It's a tough admission for any parent. And sometimes, when the circumstances are so raw and painful, it's impossible. We can all understand. We love our children, nurture them, watch them grow, celebrate their successes and console them in the tough times. We invest in them, not just our money but our hearts. And we go to bed every night praying that they'll be safe, healthy, and happy.
In the end, however, much happens in life, too often events parents can't predict or control.
The photo at the top is of a man named Bill Barnett. His beautiful 22-year-old daughter, Stacy, was found dead, shot through the head, this past July, in her apartment along with her boyfriend, Johnny Goosey. Both were University of Texas grads getting ready to continue their educations. Stacy had a degree in architecture, and Johnny was looking toward law school. The stars should have been aligning for them, guiding them toward a wonderful future. Instead, Johnny's body lay in a pool of blood, and when Bill Barnett's wife called to say that Stacy was dead, the Houston Chronicle reports that all Stacy's mom could do "was shriek."
In the Chronicle article, an exceptional one titled "Grieving families seek answers," the author tells the stories of Stacy and Johnny, raised in West University, an affluent section of Houston, where most children are catered to and given all they need to move on to success. Both families were at least relatively well off, and Johnny's father is a respected eye surgeon.
So what happened? How did Johnny and Stacy end up dead?
Police have in custody a young man named James Richard "Ricky" Thompson, 19, a high school drop out, who has told police that he was buying pot from Johnny Goosey.
Shortly before the killings, Johnny told friends that Thompson owed him $8,500 for unpaid pot bills. At first, Thompson didn't answer Johnny's phone calls. When he finally did, a meeting was arranged. Someone passed Thompson that fateful day on the stairs leading to Stacy's apartment and saw him carrying a green duffel bag. Police maintain Thompson also had with him a gun he'd borrowed from a friend. Hours later, Johnny's and Stacy's parents received the dreaded news.
According to the Chronicle article, Thompson has confessed to killing Johnny, but claims he did so to prevent being robbed.
This case has yet to go to trial, and I don't know what happened in that apartment on that sad day when Stacy and Johnny died. My sincere sympathies go out to their parents. Many of us who raise children understand this is a there-but-for-the-grace-of-God situation, that our children can make very bad decisions, and that we are tragically unaware and sadly too often unable to stop them.
In this case, the Barnetts and Gooseys, it seems, are having a difficult time compounded by their reluctance to accept that Johnny was involved in selling pot. I can certainly understand that. First their children are killed, then they're told that Johnny, loved by both families, had strayed, crossing a line into a criminal and very dangerous world.
Two years ago, I wrote a book called A Descent into Hell about a brilliant young man from Little Rock, Arkansas, Colton Pitonyak, who'd grown up in a privileged world of private schools and beautiful homes. Colton entered the University of Texas on a full business scholarship, and he was so bright and determined that his high school teachers predicted he'd one day be the next Donald Trump. Instead, once in Austin he turned into a drug-dealing, would-be gangster, and later was convicted of the gruesome murder of Jennifer Cave, a beautiful young girl from Corpus Christi. On the stand at the trial during sentencing, Colton's mother sobbed in a heartbreaking plea to the jury that her son was "a good man."

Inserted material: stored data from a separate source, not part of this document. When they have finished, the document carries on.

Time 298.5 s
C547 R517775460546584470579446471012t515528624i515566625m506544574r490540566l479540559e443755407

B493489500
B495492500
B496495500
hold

How horrible to have to confront what a child has become, what a child has done.
I know it's cliche, and we all know it doesn't always work, but the only way I know to help our children understand that drugs aren't the party fun they see on television is to tell them over and over again about the dangers. Because let's face it: our society routinely glamorizes and plays down the dangers of drugs, guns, and violence.
In the Chronicle article, psychiatrist Bruce Perry, who specializes in working with kids in crisis, is quoted as saying: "Whether parents want to believe it or not, most successful dealers are upper-middle-class kids who make a connection with someone in a different strata of life... Parents would rather not hear about some of the real stuff that happens to kids at that age."